Since when are my stomach problems good lunch conversation?
For an illness no one wants to know the details or real severity of, I had my first visit to the local Thai hospital this Wednesday. To put it lightly it was just a stomachache and the need to go to the bathroom often, but the frequent trips to the less-than-pleasant toilets grew old days ago. It was time to get some real drugs to cure my poor stomach and cure it quick.
I left school during my lunch period and drove out to the hospital where Pee Meaw works. I talked to her before walking up to reception knowing it would expedite the process. Even more than that however, Pee Meaw escorted me throughout the place like it was Take Your American Movie Star To Work Day.
At reception I had to register as a new patient and the lady behind the counter was ecstatic when she saw I could read the form written entirely in Thai and could even write my name in their script as well. A couple of the nurses huddled around the form as I filled it out then devilishly giggled as I checked the box marked, “single.”
After getting my new Thai medical card I was taken to do the usual stats. Weight: 81 kilograms. Blood pressure: normal. For my temperature the nurse took out a digital thermometer out a box that sat on her desk. I saw none other like it and it became obvious it was the same one she had used on all the previous patients. She handed it to me and told me how to use it in Thai. I didn’t understand. I panicked. Should I put this in my mouth? How many people have used this before me? Ends up she wanted me to stick it in my armpit, which is still gross thinking about it being under other people’s arms, but I’m just glad I didn’t stick it in my mouth.
After all my stats were fine, I was skipped to first in line ahead of an entire waiting room of sick Thais. I met with a Dr. who had two months earlier cleared me for my health check for my work visa.
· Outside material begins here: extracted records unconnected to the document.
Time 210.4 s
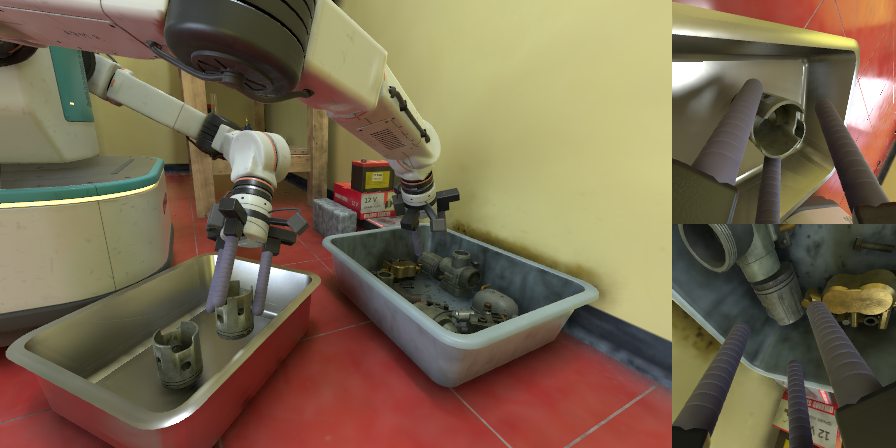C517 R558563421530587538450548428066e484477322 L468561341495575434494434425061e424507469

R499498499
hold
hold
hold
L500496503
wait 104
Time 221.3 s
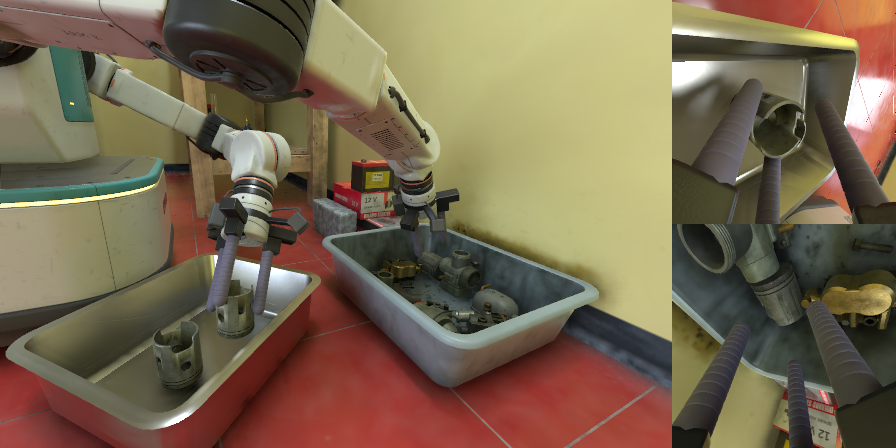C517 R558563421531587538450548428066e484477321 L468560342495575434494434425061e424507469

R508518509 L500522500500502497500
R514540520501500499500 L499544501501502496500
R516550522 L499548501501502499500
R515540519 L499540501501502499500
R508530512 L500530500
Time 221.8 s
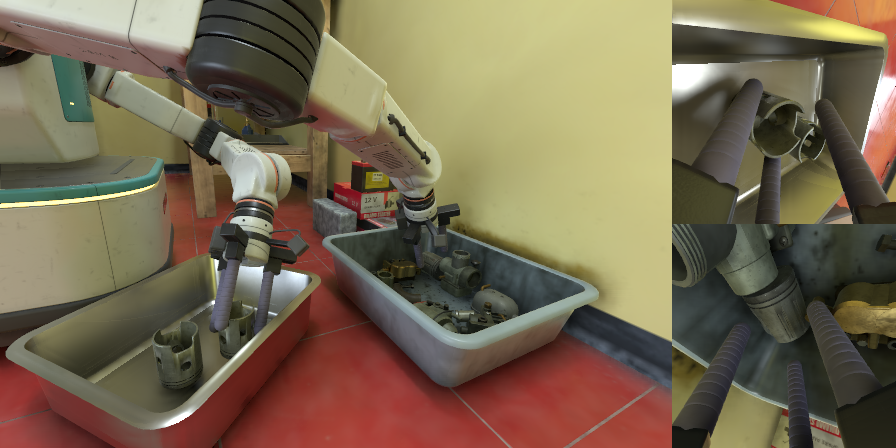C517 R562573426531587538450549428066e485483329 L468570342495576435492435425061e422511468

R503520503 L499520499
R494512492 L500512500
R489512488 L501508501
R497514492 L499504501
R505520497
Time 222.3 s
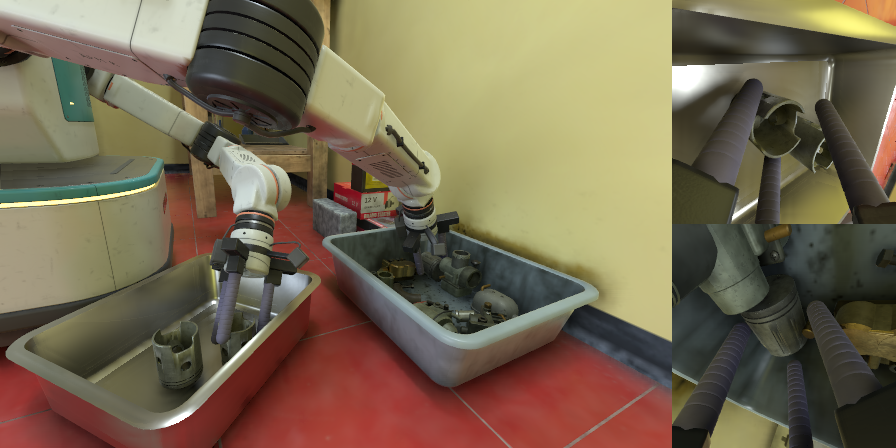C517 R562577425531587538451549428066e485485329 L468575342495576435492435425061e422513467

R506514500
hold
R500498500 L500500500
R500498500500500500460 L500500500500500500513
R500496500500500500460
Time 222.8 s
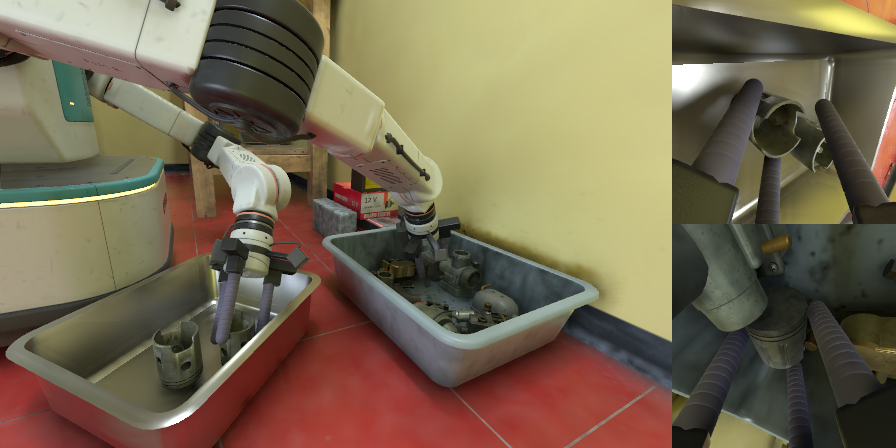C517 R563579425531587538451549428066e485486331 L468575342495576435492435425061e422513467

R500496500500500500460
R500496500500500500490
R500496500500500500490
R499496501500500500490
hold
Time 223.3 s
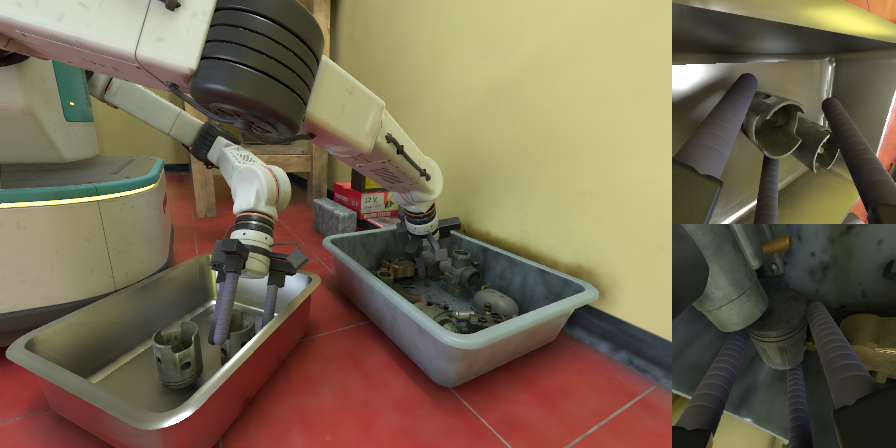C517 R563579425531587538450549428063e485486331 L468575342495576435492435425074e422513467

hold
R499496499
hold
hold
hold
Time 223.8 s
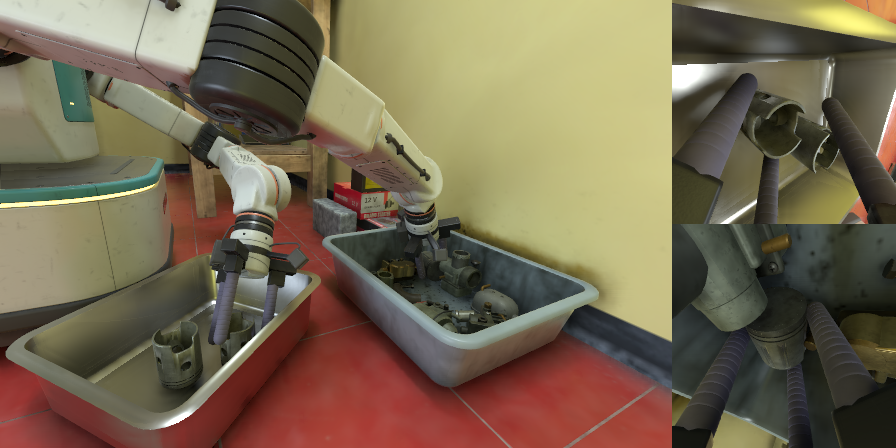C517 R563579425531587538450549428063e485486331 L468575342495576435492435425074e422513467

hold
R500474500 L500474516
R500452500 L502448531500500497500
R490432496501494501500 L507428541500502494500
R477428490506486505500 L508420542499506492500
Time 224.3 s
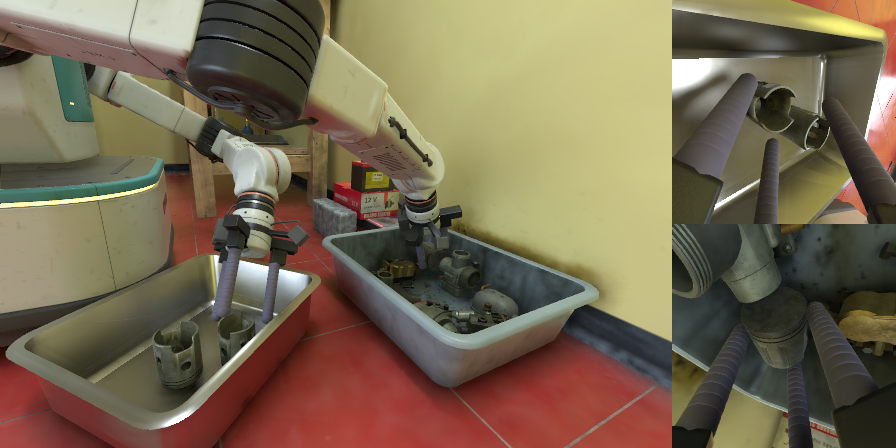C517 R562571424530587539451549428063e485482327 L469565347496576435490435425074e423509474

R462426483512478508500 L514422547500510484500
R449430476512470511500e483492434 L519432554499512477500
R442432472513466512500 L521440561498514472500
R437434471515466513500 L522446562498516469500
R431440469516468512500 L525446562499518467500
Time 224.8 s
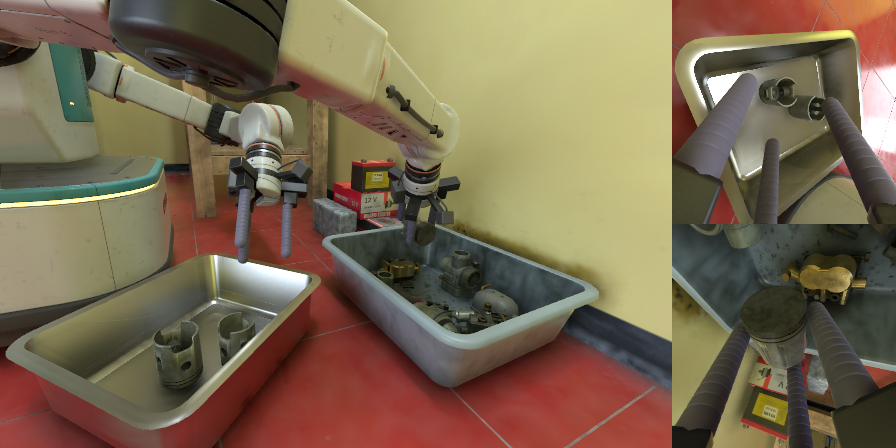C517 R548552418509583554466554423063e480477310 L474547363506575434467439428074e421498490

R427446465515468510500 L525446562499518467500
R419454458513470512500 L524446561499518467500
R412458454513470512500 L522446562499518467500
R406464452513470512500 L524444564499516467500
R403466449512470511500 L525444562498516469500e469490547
During this “health check” he asked me, “Are you healthy?” I said yes and then he started filling out the paperwork which consisted of my name, the date, the word "healthy" and his signature. He asked me where I live in America. I mentioned Michigan and California and the rest of the time we spent talking about Arnold and Terminator 3.
This time the doctor told me to lie down on the gurney and he began to listen to my stomach with his stethoscope, once, twice then a third time. Then he began pressing on my stomach and asking if it hurt. I said, “A little.” Then he said he would give me some drugs that he tried to explain in his mediocre English and I merely pretended to understand so as to not make him ‘lose face.’
Pee Meaw rushed me around filling the prescriptions quickly in order to make it out to lunch with the rest of her staff. It only took a couple minutes to get two packages of small white pills, one of which is labeled: SODAMINT (NACHO3) 300. I paid my bill while getting the pills and my final bill was 145 Baht, 80 Baht for the consultation and 65 Baht for the drugs.
We made it to the table half way through lunch and I was immediately asked to supply the details of both my illness and my diagnosis. Five female nurses sitting around the table started the interrogation: “How are you feeling?” “Does your stomach hurt?” “Have you been vomiting?” “How many times did you go to the bathroom this morning?” “Is it like water?” “What did the Doctor give you?” “What is SODAMINT?”
Good. Not too much anymore. So many I forgot. Sorta—have you ever seen how a slushy comes out of the slushy machine? I don’t know. I don’t know, but I hope it works.